Gurney H P, Ackland S, Gebski V, Farrell G
Department of Medical Oncology and Palliative Care, Westmead Hospital, Australia.
J Clin Oncol. 1998 Jul;16(7):2299-304. doi: 10.1200/JCO.1998.16.7.2299.
An exploratory study to test whether body-surface area (BSA) should be used for the calculation of epirubicin dose.
The relationship between pretreatment characteristics and the effects of epirubicin were investigated in 20 chemotherapy-naive patients. Measurements of body size, renal and hepatic function, and other factors were correlated with epirubicin pharmacokinetics (PK) and epirubicin-induced neutropenia. All patients received 150 mg of epirubicin infused continuously over 120 hours, regardless of body size. Factors were analyzed by univariate and multivariate linear regression.
There were no correlations between BSA or weight with any PK parameter or with the degree of neutropenia. In multivariate analysis, indicators of liver function were the only factors that correlated with neutropenia and epirubicin PK. Thus, correlations for neutropenia were seen with antipyrine clearance (P = .003), activated partial thromboplastin time (APTT) (P = .005) and serum transferrin (P = .01). Further, the area under the concentration-time curve (AUC) for epirubicin correlated with prothrombin index (P < .01), antipyrine clearance (P < .01), and serum bile salt concentration (P = .03), and there were similar correlations for epirubicin steady-state concentration (CpSS). Epirubicin clearance correlated with antipyrine clearance (P = .02). PK parameters for dihydroepirubicin correlated with prothombin index, serum transferrin, and bile salt concentrations (P < .001 for all correlations). Because of the number of statistical examinations performed, some of these correlations may be spurious. However, some are likely to be real, since the same variables repeatedly correlated with different epirubicin-associated outcomes. There were no correlations between epirubicin PK indices or neutropenia and serum aminotransferase levels or other biochemical liver function tests, creatinine, or any of the clinical factors examined.

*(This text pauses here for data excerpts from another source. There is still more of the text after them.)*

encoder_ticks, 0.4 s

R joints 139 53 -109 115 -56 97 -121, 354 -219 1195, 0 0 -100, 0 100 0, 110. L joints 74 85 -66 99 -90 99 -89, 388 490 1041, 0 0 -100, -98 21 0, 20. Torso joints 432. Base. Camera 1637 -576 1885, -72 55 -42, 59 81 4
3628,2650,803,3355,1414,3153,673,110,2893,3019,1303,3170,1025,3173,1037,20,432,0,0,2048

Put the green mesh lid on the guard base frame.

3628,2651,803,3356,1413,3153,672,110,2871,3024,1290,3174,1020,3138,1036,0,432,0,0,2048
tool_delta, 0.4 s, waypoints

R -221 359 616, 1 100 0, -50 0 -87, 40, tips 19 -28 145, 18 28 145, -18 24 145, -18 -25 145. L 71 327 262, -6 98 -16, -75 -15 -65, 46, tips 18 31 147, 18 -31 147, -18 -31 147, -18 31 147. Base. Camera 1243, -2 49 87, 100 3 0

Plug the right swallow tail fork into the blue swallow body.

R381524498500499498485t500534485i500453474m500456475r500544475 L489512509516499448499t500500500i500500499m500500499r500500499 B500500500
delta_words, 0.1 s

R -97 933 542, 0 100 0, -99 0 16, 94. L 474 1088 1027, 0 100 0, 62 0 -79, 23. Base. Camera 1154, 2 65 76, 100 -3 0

These results led us to question the use of BSA for epirubicin dose calculation. In contrast, quantitative liver function tests may give a better indication of drug handling and toxicity and may be useful to determine more accurate methods for dose calculation of epirubicin.

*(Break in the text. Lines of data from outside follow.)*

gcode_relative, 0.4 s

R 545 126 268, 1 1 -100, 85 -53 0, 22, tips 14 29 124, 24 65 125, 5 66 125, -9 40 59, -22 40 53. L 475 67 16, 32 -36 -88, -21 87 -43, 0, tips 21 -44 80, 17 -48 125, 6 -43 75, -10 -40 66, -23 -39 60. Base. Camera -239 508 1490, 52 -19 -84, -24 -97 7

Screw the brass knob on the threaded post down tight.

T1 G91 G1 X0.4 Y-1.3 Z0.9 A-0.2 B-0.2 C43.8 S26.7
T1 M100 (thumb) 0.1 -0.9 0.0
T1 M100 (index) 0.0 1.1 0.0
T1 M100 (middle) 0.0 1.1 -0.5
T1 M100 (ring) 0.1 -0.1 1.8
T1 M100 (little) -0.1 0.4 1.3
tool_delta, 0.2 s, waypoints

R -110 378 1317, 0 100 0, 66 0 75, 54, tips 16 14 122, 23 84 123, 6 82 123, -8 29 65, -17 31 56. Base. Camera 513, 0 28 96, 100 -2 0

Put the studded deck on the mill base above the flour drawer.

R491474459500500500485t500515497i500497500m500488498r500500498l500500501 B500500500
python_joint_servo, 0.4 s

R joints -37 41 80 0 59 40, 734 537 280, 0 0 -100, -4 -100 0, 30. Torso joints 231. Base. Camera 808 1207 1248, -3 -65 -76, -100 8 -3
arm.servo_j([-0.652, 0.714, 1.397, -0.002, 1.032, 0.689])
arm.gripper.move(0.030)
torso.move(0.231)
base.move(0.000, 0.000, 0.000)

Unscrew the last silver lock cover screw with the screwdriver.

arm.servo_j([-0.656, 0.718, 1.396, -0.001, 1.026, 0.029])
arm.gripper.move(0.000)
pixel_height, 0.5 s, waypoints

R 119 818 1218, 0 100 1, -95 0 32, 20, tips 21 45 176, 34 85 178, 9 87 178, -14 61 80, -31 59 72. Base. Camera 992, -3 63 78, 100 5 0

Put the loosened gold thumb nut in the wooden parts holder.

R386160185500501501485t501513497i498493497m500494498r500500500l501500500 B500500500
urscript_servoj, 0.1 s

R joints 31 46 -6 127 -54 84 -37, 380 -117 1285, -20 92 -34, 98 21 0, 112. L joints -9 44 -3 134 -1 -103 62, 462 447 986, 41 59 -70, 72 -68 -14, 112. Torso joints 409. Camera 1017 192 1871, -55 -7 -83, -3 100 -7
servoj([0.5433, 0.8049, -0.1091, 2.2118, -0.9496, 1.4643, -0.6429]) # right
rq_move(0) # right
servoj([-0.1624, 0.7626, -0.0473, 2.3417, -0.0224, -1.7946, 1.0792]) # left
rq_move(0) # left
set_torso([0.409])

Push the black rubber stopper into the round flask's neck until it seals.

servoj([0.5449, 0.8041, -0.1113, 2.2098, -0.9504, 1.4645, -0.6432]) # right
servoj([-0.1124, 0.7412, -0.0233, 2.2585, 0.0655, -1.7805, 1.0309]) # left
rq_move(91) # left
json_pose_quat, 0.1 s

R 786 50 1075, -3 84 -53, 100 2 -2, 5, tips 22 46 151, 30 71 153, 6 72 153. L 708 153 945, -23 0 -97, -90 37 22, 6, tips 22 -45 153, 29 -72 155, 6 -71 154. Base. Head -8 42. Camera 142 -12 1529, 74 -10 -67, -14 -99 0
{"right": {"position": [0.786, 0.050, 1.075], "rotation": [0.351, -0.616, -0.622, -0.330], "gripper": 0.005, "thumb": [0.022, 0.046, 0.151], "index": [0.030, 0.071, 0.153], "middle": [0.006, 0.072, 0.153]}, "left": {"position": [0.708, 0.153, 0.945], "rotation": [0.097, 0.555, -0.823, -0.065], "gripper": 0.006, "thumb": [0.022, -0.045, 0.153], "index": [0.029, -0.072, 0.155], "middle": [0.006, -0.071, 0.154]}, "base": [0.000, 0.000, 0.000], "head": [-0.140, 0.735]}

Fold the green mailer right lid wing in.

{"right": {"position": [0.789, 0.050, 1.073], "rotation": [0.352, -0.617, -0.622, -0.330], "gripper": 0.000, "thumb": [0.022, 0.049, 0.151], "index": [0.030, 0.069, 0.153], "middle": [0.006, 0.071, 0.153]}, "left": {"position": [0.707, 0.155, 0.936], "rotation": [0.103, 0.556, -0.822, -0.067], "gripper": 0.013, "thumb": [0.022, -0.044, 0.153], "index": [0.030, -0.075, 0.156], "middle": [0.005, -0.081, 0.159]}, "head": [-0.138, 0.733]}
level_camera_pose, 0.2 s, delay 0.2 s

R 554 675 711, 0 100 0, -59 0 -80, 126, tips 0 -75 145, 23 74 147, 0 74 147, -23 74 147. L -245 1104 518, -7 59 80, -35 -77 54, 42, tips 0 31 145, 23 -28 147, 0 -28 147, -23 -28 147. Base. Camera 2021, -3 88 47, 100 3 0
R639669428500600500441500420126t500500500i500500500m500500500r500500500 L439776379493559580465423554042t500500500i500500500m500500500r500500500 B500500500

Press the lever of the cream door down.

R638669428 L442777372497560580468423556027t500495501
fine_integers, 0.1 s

一项探索性研究,旨在测试是否应使用体表面积(BSA)来计算表柔比星剂量。
对20例初治化疗患者的预处理特征与表柔比星疗效之间的关系进行了研究。测量身体大小、肾功能和肝功能以及其他因素,并将其与表柔比星药代动力学(PK)和表柔比星诱导的中性粒细胞减少相关联。所有患者均接受150mg表柔比星,持续120小时静脉输注,无论身体大小如何。通过单变量和多变量线性回归分析各项因素。

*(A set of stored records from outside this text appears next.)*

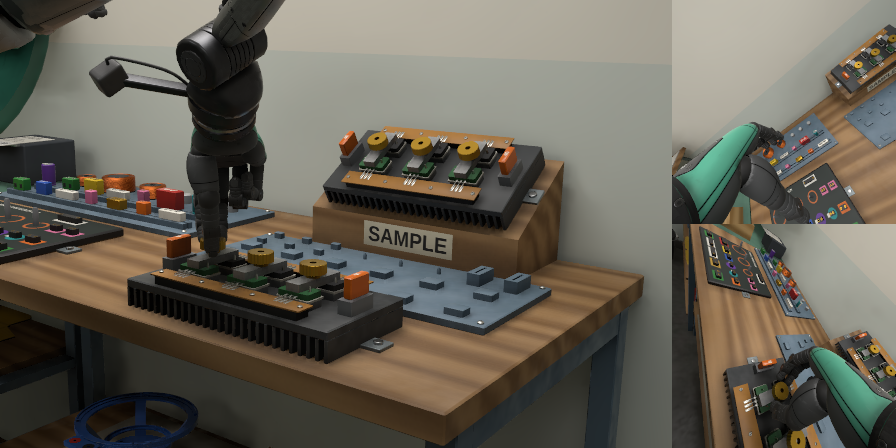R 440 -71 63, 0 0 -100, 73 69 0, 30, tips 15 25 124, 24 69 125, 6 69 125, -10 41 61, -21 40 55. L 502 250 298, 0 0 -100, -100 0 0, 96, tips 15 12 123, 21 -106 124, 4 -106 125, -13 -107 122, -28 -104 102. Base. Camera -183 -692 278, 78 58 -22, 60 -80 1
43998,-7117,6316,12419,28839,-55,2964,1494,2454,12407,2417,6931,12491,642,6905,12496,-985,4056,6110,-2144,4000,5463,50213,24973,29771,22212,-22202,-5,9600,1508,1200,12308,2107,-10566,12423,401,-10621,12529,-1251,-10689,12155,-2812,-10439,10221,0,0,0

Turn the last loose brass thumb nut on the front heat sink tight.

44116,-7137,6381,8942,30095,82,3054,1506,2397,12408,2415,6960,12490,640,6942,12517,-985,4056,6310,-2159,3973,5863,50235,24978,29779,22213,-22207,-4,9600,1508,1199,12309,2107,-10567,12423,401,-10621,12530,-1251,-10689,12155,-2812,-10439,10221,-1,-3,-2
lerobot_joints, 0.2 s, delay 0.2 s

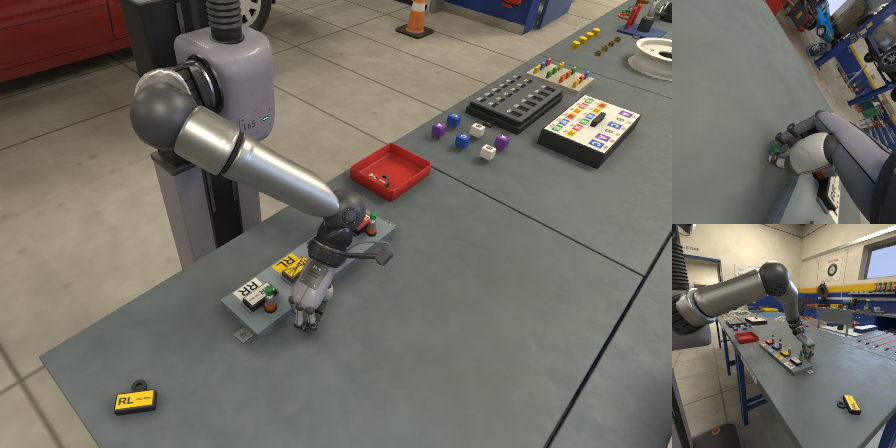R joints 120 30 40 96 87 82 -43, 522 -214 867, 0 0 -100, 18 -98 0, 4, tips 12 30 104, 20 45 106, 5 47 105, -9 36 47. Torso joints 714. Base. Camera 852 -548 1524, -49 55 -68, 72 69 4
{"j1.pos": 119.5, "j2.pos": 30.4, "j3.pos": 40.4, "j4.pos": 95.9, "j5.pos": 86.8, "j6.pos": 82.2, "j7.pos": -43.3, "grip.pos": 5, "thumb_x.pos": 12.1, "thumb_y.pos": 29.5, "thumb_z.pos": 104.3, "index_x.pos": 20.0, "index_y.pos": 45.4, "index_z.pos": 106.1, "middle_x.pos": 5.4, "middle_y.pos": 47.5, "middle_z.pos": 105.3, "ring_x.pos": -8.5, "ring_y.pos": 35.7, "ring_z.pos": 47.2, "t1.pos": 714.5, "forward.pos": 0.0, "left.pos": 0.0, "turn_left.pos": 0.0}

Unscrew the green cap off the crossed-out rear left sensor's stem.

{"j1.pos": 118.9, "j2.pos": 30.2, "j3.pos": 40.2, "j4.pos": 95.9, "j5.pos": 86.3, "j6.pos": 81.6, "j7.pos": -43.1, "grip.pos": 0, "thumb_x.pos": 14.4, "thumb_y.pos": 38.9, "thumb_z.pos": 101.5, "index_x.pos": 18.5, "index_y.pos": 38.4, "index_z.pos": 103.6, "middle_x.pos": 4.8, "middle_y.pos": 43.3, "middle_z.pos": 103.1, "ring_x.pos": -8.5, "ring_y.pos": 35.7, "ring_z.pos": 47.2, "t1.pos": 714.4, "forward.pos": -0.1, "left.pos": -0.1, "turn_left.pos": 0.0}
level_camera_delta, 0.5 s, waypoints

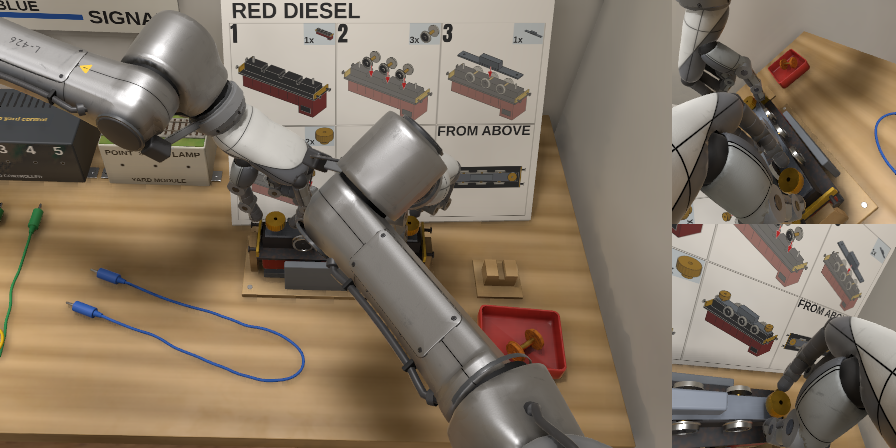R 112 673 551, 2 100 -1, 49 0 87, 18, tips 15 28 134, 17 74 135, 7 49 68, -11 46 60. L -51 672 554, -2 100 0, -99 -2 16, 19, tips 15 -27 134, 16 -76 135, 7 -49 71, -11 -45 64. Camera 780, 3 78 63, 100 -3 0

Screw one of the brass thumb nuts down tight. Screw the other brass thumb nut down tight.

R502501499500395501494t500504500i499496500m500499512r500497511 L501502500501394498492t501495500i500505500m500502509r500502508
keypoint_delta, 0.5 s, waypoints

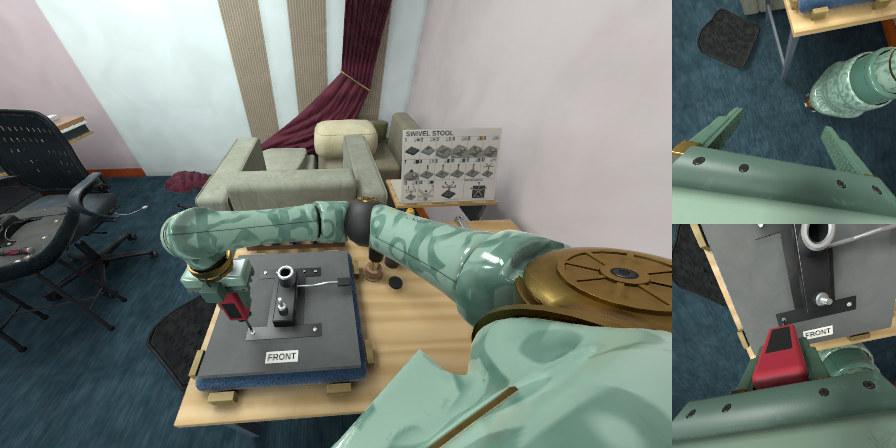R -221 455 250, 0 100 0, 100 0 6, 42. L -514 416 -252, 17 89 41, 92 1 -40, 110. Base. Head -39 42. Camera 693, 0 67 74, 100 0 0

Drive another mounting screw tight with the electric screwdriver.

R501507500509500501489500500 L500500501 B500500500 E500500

BSA或体重与任何PK参数或中性粒细胞减少程度之间均无相关性。在多变量分析中,肝功能指标是与中性粒细胞减少和表柔比星PK相关的唯一因素。因此,观察到中性粒细胞减少与安替比林清除率(P = 0.003)、活化部分凝血活酶时间(APTT)(P = 0.005)和血清转铁蛋白(P = 0.01)相关。此外,表柔比星的浓度-时间曲线下面积(AUC)与凝血酶原指数(P < 0.01)、安替比林清除率(P < 0.01)和血清胆汁盐浓度(P = 0.03)相关,表柔比星稳态浓度(CpSS)也有类似的相关性。表柔比星清除率与安替比林清除率相关(P = 0.02)。表柔比星的PK参数与凝血酶原指数、血清转铁蛋白和胆汁盐浓度相关(所有相关性P < 0.001)。由于进行的统计检验数量较多,其中一些相关性可能是虚假的。然而,有些可能是真实的,因为相同的变量反复与不同的表柔比星相关结局相关。表柔比星PK指标或中性粒细胞减少与血清转氨酶水平或其他生化肝功能检查、肌酐或任何所检查的临床因素之间均无相关性。
这些结果使我们对使用BSA计算表柔比星剂量产生质疑。相比之下,定量肝功能检查可能能更好地反映药物处理和毒性情况,可能有助于确定更准确的表柔比星剂量计算方法。